船長のトムスケリットがゾンビ顔でキルコールを言うというおぞましいシーンがあり、何度も劇場公開版ばっかし見てたんで、普通にびっくりしました。繭がデカくて捕獲してたんで奴はと思われる。未見の方は、是非!

ラスト死闘必見!シガニーが決めて、船外に噴射される。あのシーンの音楽に注目。あのシーン、いかにもエイリアン!怪物ものに相応しい大袈裟な音楽で、これを冒頭らへんに持ってきたかったとジェリーゴールドスミスは言っていたが却下されたよう。

やはり冒頭の
なるか?ならないか?
奏でてるか?奏でてないか?
のあの音楽は実に素晴らしく、ラストのこの音楽聴くとなんかいかにも「宇宙怪人エイリアンでましたあー」みたいなスペクタクル音楽に思えてしまう。

安堵のリプリーを見つめるとようやく静寂。見ている我々もホッとする。

本作のシガニーの功績も凄い!
この顔、喜怒哀楽、戦う瞳にみんな持ってかれる。
シガニーは全然関係ないけどウディアレンの「アニーホール」にチラッと出ているとか。
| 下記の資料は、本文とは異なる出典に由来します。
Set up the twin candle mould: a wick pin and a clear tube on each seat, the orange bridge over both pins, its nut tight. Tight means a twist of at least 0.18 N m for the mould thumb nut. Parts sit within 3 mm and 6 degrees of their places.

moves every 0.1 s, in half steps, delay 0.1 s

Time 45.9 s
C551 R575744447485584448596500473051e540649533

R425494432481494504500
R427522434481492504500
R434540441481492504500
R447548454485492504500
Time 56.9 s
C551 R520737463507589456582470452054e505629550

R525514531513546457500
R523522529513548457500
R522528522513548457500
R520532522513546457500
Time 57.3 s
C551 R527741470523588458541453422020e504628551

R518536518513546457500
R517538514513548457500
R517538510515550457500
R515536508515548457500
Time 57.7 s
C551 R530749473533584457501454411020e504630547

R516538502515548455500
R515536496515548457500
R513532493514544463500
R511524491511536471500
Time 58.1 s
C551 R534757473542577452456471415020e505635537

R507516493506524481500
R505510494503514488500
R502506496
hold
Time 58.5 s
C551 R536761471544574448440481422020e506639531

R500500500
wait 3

ていうか確認した記憶あるけど忘れちゃった。

いやあ本当に素晴らしい名作だったし、何度見ても気色わりーし、何度見てもイライラするし(主にアッシュとエイリアン、あのテケテケエイリアン。あれ完全に「シンゴジラ」のあれ本作から影響受けてるよね)
素晴らしかった。劇場公開版もディレクターズカットも両方好き。だけど軍配はかなり劇場公開版が素晴らしカッティングだったのが、よーしわかったディレクターズカットでした。




さて

輸送船ノストロモ号のエイリアン


ぜひ!名作です!ご覧ください。いやもし見てない方は、羨ましい!



追伸

令和3年下半期レビュースタートします。改めて見て頂いてる誰だかわからない!あなた!

大変ありがとうございます。


レビューを今回3週間ほっとき休暇しまして、また再開します。マイペース変わらず挙げられたらと思います。